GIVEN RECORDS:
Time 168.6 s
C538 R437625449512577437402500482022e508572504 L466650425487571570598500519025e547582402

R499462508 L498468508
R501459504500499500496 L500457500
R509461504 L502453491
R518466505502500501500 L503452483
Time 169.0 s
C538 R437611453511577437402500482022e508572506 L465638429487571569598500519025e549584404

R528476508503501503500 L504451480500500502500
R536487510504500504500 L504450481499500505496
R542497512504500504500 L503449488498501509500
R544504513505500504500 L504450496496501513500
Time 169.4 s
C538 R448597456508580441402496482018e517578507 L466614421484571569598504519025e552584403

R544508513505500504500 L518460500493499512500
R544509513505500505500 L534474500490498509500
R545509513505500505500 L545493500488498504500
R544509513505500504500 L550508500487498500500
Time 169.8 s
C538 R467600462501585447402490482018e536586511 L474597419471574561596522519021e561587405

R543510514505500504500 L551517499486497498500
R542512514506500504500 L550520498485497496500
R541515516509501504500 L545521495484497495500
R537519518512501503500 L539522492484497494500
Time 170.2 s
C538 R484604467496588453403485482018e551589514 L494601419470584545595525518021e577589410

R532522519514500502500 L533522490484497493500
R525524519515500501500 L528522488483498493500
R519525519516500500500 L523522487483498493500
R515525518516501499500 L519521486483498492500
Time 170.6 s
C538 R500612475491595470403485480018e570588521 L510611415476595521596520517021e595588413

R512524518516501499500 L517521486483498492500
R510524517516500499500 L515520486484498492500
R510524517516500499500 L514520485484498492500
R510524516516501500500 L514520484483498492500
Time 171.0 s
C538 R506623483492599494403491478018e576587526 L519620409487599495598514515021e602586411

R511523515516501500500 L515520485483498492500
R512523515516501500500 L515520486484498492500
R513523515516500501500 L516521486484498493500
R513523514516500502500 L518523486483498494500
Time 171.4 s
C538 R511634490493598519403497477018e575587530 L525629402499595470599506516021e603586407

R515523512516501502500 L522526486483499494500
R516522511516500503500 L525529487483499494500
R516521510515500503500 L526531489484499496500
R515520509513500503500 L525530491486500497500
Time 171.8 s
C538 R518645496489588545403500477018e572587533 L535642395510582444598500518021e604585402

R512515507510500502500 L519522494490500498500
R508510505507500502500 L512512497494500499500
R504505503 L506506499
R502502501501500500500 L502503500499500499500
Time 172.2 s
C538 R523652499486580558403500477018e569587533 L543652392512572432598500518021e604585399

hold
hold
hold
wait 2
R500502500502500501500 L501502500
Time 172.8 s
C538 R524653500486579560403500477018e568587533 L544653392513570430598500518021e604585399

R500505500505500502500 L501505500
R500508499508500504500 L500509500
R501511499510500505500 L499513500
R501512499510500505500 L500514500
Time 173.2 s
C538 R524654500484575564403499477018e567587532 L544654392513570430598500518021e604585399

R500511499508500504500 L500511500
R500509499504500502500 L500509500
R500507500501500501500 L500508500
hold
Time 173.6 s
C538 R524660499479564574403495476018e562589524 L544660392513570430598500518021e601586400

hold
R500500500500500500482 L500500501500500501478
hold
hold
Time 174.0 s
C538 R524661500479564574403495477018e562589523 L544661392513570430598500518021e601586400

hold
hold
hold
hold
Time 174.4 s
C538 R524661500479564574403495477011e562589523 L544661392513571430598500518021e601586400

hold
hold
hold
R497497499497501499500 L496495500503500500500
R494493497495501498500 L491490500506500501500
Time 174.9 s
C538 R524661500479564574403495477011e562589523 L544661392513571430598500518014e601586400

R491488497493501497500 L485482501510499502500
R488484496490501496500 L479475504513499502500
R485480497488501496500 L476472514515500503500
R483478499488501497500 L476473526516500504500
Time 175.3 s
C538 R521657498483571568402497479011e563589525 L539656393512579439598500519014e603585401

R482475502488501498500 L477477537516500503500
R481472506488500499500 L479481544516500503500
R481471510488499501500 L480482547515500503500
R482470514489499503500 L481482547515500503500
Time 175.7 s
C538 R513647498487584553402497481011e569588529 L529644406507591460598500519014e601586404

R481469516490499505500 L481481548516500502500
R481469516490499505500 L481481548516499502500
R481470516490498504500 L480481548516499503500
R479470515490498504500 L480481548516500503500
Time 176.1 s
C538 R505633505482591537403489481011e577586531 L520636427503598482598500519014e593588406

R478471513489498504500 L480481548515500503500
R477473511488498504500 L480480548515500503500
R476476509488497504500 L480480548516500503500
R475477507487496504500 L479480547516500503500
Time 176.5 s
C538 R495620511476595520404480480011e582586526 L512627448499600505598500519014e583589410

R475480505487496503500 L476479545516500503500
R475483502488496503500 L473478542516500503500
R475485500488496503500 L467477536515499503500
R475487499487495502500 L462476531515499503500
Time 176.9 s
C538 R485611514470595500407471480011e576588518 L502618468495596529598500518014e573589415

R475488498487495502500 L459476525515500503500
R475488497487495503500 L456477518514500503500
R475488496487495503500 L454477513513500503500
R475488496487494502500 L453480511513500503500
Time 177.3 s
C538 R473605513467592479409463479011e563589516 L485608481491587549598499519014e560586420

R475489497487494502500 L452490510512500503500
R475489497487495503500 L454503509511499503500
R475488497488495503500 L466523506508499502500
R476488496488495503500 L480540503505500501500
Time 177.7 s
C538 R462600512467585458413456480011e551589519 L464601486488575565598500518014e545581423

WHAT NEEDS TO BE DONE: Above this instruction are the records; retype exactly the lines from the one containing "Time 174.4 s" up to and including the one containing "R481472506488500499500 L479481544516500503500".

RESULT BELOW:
Time 174.4 s
C538 R524661500479564574403495477011e562589523 L544661392513571430598500518021e601586400

hold
hold
hold
R497497499497501499500 L496495500503500500500
R494493497495501498500 L491490500506500501500
Time 174.9 s
C538 R524661500479564574403495477011e562589523 L544661392513571430598500518014e601586400

R491488497493501497500 L485482501510499502500
R488484496490501496500 L479475504513499502500
R485480497488501496500 L476472514515500503500
R483478499488501497500 L476473526516500504500
Time 175.3 s
C538 R521657498483571568402497479011e563589525 L539656393512579439598500519014e603585401

R482475502488501498500 L477477537516500503500
R481472506488500499500 L479481544516500503500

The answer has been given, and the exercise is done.